Tuesday, August 26, 2008

Save the Date: Saturday, September 20

Ted Kennedy Addresses the DNC

Battling brain cancer (with the best health care the U.S. has to offer) Senator Kennedy rose to the occasion as he has so many times before, just not that time at Chappaquiddick.

I listened. He was telling his life story, perhaps for the last time.

What I heard was a man who has dedicated his life to making health care accessible for everyone, who has raised the minimum wage, who said “straight against gay” in a nationally televised speech and meant that there was no difference in what human rights each should have. I heard a man who left a woman to drown and has since been unable to leave anyone else behind.

Is it true that we make mistakes that amount to personal atrocities and then we either try to repair the damage or deny that it happened on our watch? I think a man with brain cancer who has been under chemo and radiation for weeks to show up in front of millions of people risking his own fragile health is a man still atoning. He cannot leave anyone behind again.

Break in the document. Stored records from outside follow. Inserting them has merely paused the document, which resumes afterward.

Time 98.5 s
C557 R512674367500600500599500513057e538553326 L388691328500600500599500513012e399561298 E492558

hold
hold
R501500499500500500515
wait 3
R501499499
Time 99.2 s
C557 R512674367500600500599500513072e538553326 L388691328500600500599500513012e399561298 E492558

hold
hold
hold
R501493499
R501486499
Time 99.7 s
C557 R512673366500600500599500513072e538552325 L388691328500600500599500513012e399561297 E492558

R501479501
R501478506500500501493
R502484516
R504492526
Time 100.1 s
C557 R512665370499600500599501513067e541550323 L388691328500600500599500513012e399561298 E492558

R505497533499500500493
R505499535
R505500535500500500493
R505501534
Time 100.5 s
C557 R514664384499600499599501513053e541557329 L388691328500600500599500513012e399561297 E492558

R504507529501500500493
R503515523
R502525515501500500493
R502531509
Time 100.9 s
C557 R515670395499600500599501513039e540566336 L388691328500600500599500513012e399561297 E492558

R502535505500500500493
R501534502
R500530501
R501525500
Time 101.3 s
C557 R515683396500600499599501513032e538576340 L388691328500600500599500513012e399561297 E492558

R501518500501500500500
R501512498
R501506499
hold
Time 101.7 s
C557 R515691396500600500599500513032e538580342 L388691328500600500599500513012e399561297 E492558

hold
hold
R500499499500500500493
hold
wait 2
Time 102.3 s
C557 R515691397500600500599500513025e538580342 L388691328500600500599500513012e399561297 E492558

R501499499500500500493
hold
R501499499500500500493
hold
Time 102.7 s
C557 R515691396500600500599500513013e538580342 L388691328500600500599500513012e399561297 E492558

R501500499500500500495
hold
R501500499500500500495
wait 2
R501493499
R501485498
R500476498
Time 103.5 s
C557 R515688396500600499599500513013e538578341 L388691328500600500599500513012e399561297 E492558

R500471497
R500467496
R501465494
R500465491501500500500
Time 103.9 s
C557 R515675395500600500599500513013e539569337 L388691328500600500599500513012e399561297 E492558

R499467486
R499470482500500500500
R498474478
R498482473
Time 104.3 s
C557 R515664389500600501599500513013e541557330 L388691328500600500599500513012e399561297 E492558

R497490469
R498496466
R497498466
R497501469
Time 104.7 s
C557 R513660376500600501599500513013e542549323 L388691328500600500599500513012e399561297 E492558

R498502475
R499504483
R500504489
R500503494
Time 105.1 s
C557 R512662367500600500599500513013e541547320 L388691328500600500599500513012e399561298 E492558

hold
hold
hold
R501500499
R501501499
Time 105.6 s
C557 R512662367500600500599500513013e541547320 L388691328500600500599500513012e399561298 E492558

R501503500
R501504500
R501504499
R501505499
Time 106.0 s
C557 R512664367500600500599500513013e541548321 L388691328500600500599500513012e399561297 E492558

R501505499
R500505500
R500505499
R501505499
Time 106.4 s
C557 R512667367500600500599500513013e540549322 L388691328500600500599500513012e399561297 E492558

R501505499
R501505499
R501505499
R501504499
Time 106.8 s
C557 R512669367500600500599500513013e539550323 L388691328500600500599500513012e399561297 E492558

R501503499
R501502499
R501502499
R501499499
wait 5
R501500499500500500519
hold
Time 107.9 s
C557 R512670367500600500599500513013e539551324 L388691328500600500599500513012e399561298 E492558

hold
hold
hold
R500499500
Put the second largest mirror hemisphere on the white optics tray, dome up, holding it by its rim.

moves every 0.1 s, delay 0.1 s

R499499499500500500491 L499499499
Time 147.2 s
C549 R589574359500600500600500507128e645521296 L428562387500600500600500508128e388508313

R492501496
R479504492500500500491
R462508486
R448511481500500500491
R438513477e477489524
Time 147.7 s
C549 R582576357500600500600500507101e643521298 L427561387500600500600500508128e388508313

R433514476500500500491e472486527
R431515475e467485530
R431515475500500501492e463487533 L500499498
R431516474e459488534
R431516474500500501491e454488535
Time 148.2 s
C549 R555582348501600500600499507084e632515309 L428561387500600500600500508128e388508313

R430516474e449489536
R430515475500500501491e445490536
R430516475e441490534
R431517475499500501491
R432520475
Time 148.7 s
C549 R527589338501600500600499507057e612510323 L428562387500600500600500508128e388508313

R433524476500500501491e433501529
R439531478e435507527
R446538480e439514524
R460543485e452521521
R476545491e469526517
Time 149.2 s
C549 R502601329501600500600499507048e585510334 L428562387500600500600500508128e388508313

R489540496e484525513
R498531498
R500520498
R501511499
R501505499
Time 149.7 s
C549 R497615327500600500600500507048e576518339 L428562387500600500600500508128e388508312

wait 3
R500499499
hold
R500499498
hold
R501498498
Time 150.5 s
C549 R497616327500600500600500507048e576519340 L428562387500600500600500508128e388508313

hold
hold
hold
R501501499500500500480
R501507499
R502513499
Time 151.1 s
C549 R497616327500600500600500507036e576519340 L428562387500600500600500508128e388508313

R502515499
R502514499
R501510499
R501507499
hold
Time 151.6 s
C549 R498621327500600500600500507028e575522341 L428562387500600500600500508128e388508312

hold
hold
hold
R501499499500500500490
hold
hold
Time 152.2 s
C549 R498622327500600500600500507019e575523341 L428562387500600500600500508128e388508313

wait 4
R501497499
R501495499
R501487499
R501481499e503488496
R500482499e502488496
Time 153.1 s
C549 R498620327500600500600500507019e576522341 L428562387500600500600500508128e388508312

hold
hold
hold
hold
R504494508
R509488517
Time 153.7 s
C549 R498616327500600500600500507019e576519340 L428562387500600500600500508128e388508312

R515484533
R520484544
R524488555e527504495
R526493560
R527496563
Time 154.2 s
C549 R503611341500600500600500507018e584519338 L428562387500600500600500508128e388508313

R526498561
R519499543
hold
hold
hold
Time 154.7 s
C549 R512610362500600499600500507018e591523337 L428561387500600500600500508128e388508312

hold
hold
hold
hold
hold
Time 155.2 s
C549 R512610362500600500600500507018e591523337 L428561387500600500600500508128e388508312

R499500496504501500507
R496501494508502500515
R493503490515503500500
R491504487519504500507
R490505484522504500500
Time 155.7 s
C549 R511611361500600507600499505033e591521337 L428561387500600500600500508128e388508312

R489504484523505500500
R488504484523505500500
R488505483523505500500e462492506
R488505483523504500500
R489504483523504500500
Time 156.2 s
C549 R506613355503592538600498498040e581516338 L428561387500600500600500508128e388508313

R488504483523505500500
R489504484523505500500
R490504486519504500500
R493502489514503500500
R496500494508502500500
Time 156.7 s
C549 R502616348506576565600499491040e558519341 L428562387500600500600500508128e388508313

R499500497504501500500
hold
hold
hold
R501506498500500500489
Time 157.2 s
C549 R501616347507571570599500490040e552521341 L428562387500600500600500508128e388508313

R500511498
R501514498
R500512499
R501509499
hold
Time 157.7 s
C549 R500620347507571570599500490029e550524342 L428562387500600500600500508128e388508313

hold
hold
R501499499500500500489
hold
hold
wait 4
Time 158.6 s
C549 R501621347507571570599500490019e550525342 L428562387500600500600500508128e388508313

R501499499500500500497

For those who cannot forgive Senator Kennedy for what he did in 1969 look at his record. He has not forgiven himself. In his search for forgiveness which may never end, he has made a life out of helping those that are left there to sink to the bottom. That is his record. That has been his political life. What we do with what haunts us is another measure of who we are.

Listen to his speech.

Thursday, August 21, 2008

Bush Speech on Tribal Sovereignty

Um, well, so, like... hmmmm. And now there is someone who wants to be president who doesn't know how many properties he owns.

Sunday, August 17, 2008

We Need To See This Documentary

"The French documentary, called “The World According to Monsanto” and directed by independent filmmaker Marie-Monique Robin, paints a grim picture of a company with a long track record of environmental crimes and health scandals." For more information click here.

Did you know that Birds Eye grows most of its corn right here? And then we buy it frozen... What are the seeds planted? How do these seeds affect native species of corn? For more information on genetic engineering and its impact on biological diversity click here.

Friday, August 1, 2008

Thoughts on Berlin

Berlin made me feel like crying much of the time.

For a European city it looks new because of all the destruction and new building. The contrasts are breathtaking. The Sony Building. The Kathe Kollwitz museum. The memorial to the murdered Jews with over 2,000 blocks of stone and uneven walkways through it has no graffiti although the wall does as does most of the city.

Ellen and I took a bus tour and went to all the sites. The tour guide was very good. Very opinionated and serious. There was none of the U.S. tendency to cheer and hyper-ventilate when speaking of "the country". It seems the Germans have learned the cost of that. She was very thoughtful and so my tourist experience was a chance to reflect on destruction, damage, and coming to terms with so much loss. I could hardly bear it. It is not what she said, she was simply being factual. She did not make anything into melodrama (another U.S. touristic tendency).

The divided nature of the city -- that wall, that wall! -- and the desire to unify but not to forget was symbolism that affected me deeply. I would say that going to Berlin helped me turn a corner in my own life after all the difficulties.

Berlin also felt very familiar. I had no sense of displacement. The food reminded me of growing up. My grandfather on my father's side was German. He immigrated to NYC to work. He met my grandmother who was Puerto Rican. She had also left home to work in los nuyores. When I was three one of my first memories is of food; a hard boiled egg in a little cupped dish. One of my favorite childhood foods was a boiled egg and a hot dog dipped in the ocean for salt. When I saw that it was a typical breakfast at the hotel it brought back a part of my life I rarely think about.

The plaques on the buildings commemorating Jewish schools which were emptied by the Nazi's reminded me of the plaques here along a "Scenic Byway" which do not commemorate the Cayuga who were burned out of their ancestral homes in the Clinton and Sullivan Campaign. There have been holocausts here and over there.

I was reminded of Britzman’s writing very much, especially her thoughts on Freud's ideas of history as a series of murders. It was very moving in a quiet way, in a silent way.

The symposium which took place at the very last day was especially significant to me after spending the week in Berlin. Offer Maurer's paper, he lives in Tel Aviv and founded the first gay friendly clinic there recently, was quite
beautiful. He approached gender as a place of being home and I think his "rearranging of the furniture" with a client of his who is a transsexual woman had many metaphors that attempted to make the place of gender moveable. Clive Aspin's paper on takatapui was wonderful in how he brought out how language and self-determination are key. Oren Gozlan took a novel approach within psychoanalytic theory. He engaged the novel, Middlesex, as a way to explore what is lost with gender and what can be found there. Offer also discussed his problem of having to gender language in Hebrew with his client. Clive is not gay, but is takatapui. The words we use to describe ourselves -- grounded in culture, not as static but as
a place for the decolonial -- was a central theme of the symposium which would be good to continue.

All our partners/spouses attended the talk. It was a family reunion with Oliva also there.